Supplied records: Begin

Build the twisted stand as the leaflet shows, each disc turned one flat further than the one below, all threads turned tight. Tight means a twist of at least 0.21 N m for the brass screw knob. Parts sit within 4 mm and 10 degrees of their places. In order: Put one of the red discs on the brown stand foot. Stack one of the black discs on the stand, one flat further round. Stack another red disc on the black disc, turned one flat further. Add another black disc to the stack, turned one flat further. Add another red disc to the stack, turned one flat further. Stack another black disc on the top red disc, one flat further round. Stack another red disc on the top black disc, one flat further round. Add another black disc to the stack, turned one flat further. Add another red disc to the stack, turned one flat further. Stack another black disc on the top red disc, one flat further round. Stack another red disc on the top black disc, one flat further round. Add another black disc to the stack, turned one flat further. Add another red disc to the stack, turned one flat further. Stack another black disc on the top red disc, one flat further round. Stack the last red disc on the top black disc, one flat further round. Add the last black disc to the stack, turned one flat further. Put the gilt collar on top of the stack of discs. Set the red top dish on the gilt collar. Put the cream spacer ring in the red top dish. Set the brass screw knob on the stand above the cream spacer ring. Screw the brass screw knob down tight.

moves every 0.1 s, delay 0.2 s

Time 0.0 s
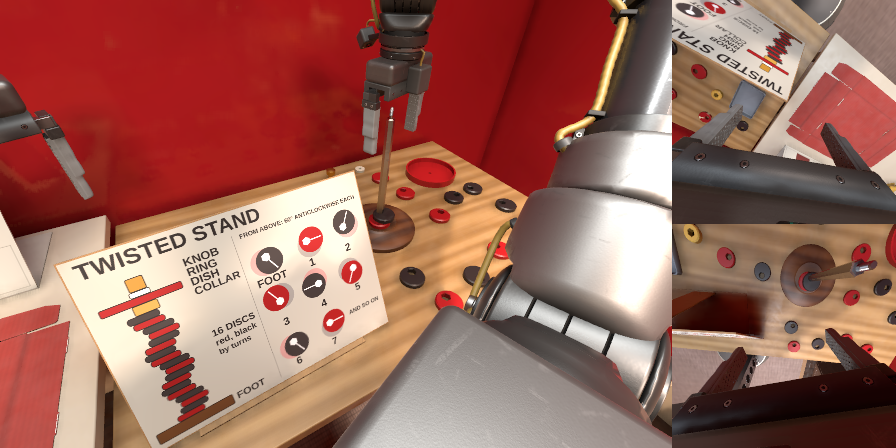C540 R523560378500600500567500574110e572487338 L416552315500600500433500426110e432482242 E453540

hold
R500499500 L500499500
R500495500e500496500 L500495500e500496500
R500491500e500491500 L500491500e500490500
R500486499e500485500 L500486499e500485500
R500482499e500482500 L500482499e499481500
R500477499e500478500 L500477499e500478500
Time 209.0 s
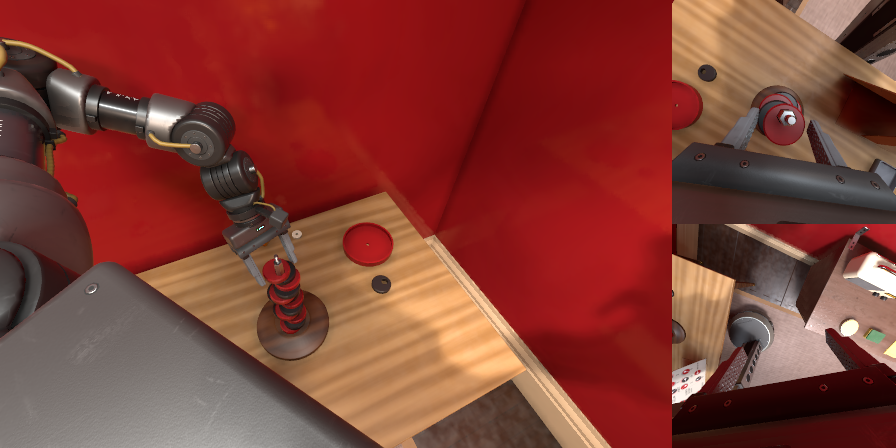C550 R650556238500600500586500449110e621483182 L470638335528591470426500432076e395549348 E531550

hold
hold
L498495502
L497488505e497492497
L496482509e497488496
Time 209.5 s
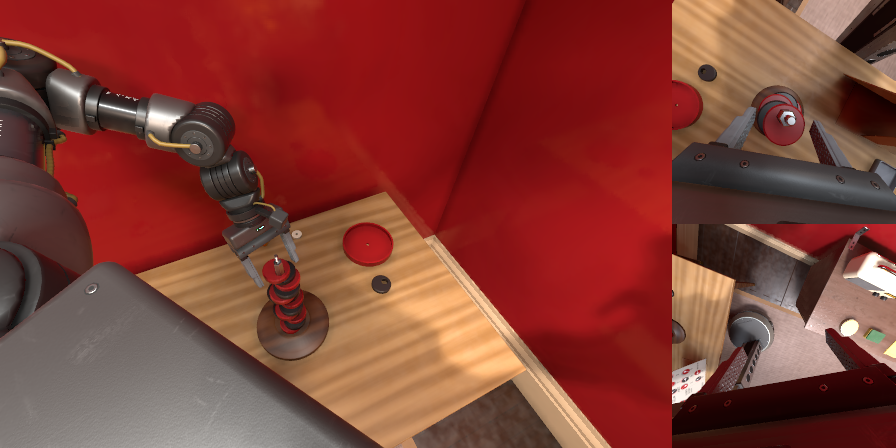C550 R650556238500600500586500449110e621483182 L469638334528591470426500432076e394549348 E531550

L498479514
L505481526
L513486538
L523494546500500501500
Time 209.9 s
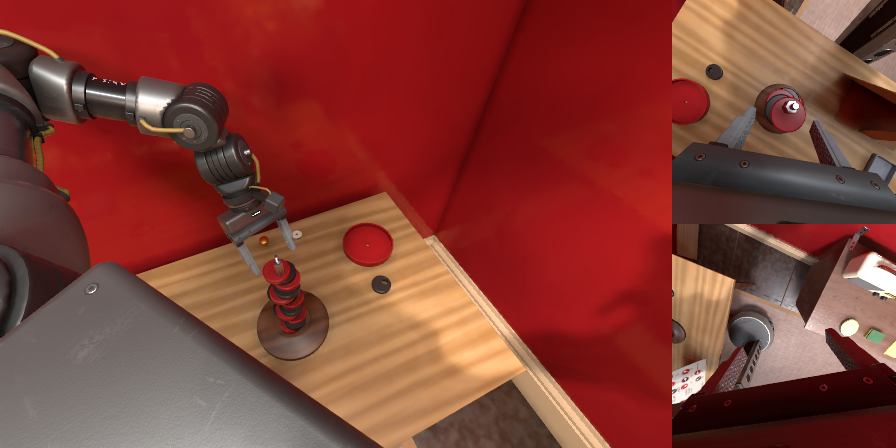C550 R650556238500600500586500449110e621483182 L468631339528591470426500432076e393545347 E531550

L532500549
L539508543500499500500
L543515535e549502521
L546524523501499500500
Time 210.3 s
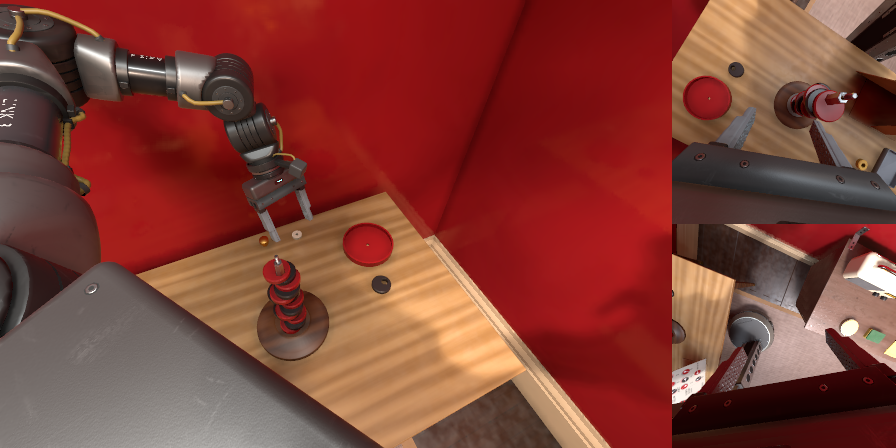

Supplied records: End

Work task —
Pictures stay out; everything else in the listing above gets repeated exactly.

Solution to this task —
Build the twisted stand as the leaflet shows, each disc turned one flat further than the one below, all threads turned tight. Tight means a twist of at least 0.21 N m for the brass screw knob. Parts sit within 4 mm and 10 degrees of their places. In order: Put one of the red discs on the brown stand foot. Stack one of the black discs on the stand, one flat further round. Stack another red disc on the black disc, turned one flat further. Add another black disc to the stack, turned one flat further. Add another red disc to the stack, turned one flat further. Stack another black disc on the top red disc, one flat further round. Stack another red disc on the top black disc, one flat further round. Add another black disc to the stack, turned one flat further. Add another red disc to the stack, turned one flat further. Stack another black disc on the top red disc, one flat further round. Stack another red disc on the top black disc, one flat further round. Add another black disc to the stack, turned one flat further. Add another red disc to the stack, turned one flat further. Stack another black disc on the top red disc, one flat further round. Stack the last red disc on the top black disc, one flat further round. Add the last black disc to the stack, turned one flat further. Put the gilt collar on top of the stack of discs. Set the red top dish on the gilt collar. Put the cream spacer ring in the red top dish. Set the brass screw knob on the stand above the cream spacer ring. Screw the brass screw knob down tight.

moves every 0.1 s, delay 0.2 s

Time 0.0 s
C540 R523560378500600500567500574110e572487338 L416552315500600500433500426110e432482242 E453540

hold
R500499500 L500499500
R500495500e500496500 L500495500e500496500
R500491500e500491500 L500491500e500490500
R500486499e500485500 L500486499e500485500
R500482499e500482500 L500482499e499481500
R500477499e500478500 L500477499e500478500
Time 209.0 s
C550 R650556238500600500586500449110e621483182 L470638335528591470426500432076e395549348 E531550

hold
hold
L498495502
L497488505e497492497
L496482509e497488496
Time 209.5 s
C550 R650556238500600500586500449110e621483182 L469638334528591470426500432076e394549348 E531550

L498479514
L505481526
L513486538
L523494546500500501500
Time 209.9 s
C550 R650556238500600500586500449110e621483182 L468631339528591470426500432076e393545347 E531550

L532500549
L539508543500499500500
L543515535e549502521
L546524523501499500500
Time 210.3 s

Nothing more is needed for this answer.